D. Evidentiary Hearing
The AEDPA grants district courts the discretion to conduct evidentiary hearings on habeas review, but only in limited circumstances. See 28 U.S.C. § 2254(e); Campbell v. Vaughn, 209 F.3d 280, 286-87 (3d Cir. 2000), cert. denied, 531 U.S. 1084 (2001). The court may, for example, conduct an evidentiary hearing if the petitioner "has diligently sought to develop the factual basis of a claim for habeas relief, but has been denied the opportunity to do so by the state court." Campbell, 208 F.3d at 287 (quoting Cardwell v. Greene, 152 F.3d 331, 337 (4th Cir. 1998)). In exercising its discretion, the court should focus "on whether a new evidentiary hearing would be meaningful, in that a new hearing would have the potential to advance the petitioner's claim." Id. at 287. The court properly refuses a request to conduct an evidentiary hearing where the petitioner fails "`to forecast any evidence beyond that already contained in the record' that would help his cause, `or otherwise to explain how his claim would be advanced by an evidentiary hearing.'" Campbell, 208 F.3d at 287 (quoting Cardwell, 152 F.3d at 338).

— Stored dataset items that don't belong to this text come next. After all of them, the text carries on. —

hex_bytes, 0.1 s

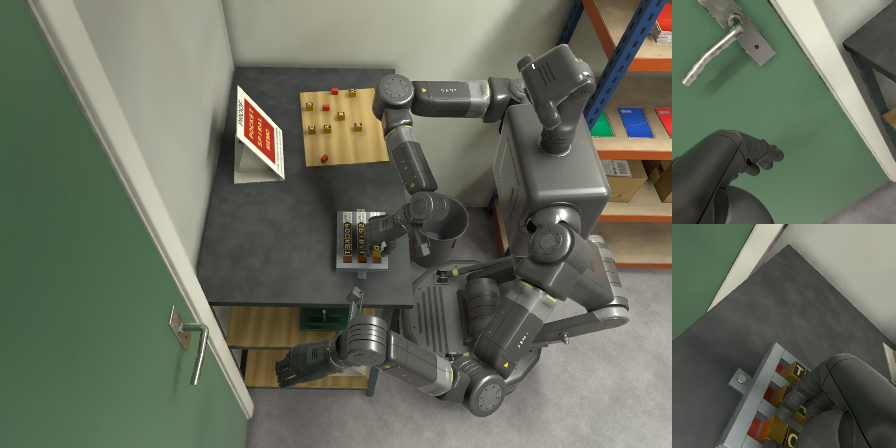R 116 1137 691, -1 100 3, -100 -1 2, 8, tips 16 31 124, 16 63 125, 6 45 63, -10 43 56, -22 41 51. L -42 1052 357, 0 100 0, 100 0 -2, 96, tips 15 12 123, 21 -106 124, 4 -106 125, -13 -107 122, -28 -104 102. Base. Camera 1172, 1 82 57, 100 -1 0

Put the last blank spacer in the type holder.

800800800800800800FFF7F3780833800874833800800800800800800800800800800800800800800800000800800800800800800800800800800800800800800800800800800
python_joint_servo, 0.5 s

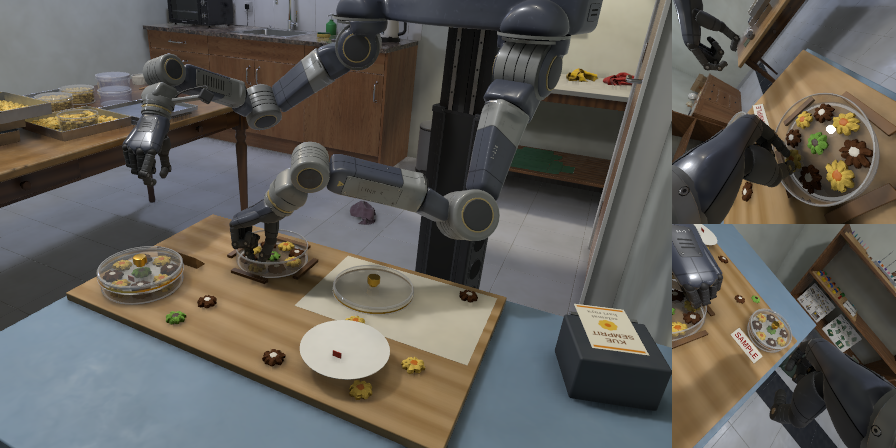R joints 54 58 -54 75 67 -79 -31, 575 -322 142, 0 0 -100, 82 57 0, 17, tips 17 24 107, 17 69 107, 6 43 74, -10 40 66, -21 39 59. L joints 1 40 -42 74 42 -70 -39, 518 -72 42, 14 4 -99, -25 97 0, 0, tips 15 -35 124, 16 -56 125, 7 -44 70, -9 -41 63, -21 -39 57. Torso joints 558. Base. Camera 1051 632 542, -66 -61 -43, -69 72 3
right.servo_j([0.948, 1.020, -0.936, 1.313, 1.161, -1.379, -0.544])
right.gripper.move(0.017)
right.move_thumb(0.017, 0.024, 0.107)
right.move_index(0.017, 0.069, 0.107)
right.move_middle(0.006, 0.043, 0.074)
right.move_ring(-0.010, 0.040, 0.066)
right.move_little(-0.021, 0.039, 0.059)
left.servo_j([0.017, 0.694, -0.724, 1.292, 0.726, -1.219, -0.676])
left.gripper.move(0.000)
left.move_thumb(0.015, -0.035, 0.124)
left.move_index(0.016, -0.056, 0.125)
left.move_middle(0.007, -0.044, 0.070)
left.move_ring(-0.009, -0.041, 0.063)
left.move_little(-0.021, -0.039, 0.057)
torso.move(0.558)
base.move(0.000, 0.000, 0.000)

In the matter at hand, petitioner repeatedly requests to be brought to court for a hearing. His most recent request is in response to the court's order granting counsel's motion to withdraw. (D.I. 129) For the reasons discussed previously, the court is persuaded that the petition is time barred. Despite his repeated requests for a hearing, petitioner has failed completely to identify any evidence that might be adduced at a hearing that could alter the court's decision. Accordingly, the court will deny petitioner's request for an evidentiary hearing.
IV. CERTIFICATE OF APPEALABILITY
Finally, the court must determine whether a certificate of appealability should issue. See Third Circuit Local Appellate Rule 22.2. The court may issue a certificate of appealability only if petitioner "has made a substantial showing of the denial of a constitutional right." 28 U.S.C. § 2253(c)(2).
When a federal court dismisses a habeas petition on procedural grounds without reaching the underlying constitutional claims, the petitioner must demonstrate that jurists of reason would find it debatable: (1) whether the petition states a valid claim of the denial of a constitutional right; and (2) whether the court was correct in its procedural ruling. Slack v. McDaniel, 529 U.S. 473, 484 (2000). "Where a plain procedural bar is present and the district court is correct to invoke it to dispose of the case, a reasonable jurist could not conclude either that the district court erred in dismissing the petition or that the petitioner should be allowed to proceed further." Id.
As explained above, the court has concluded that petitioner's application is time barred, and that neither the statutory tolling provision nor the doctrine of equitable tolling renders the petition timely. The court is persuaded that reasonable jurists would not debate the correctness of these conclusions. Petitioner, therefore, has failed to make a substantial showing of the denial of a constitutional right, and a certificate of appealability is not warranted.
V. CONCLUSION
For the reasons stated, the court will dismiss petitioner's application for a writ of habeas corpus, and will not issue a certificate of appealability. The court will also deny petitioner's motion for an evidentiary hearing and for appointment of subsequent counsel. An appropriate order shall issue.
ORDER
At Wilmington, this 28th day of June, 2002, consistent with the memorandum opinion issued this same day;
IT IS HEREBY ORDERED that:
1. Petitioner Lawrence Collingwood, Jr.'s petition for a writ of habeas corpus pursuant to 28 U.S.C. § 2254 is dismissed, and the relief requested therein is denied.
2. Petitioner's motion for a hearing and for appointment of counsel (D.I. 129) is denied.
3. The court declines to issue a certificate of appealability for failure to satisfy the standard set forth in 28 U.S.C. § 2253(c)(2).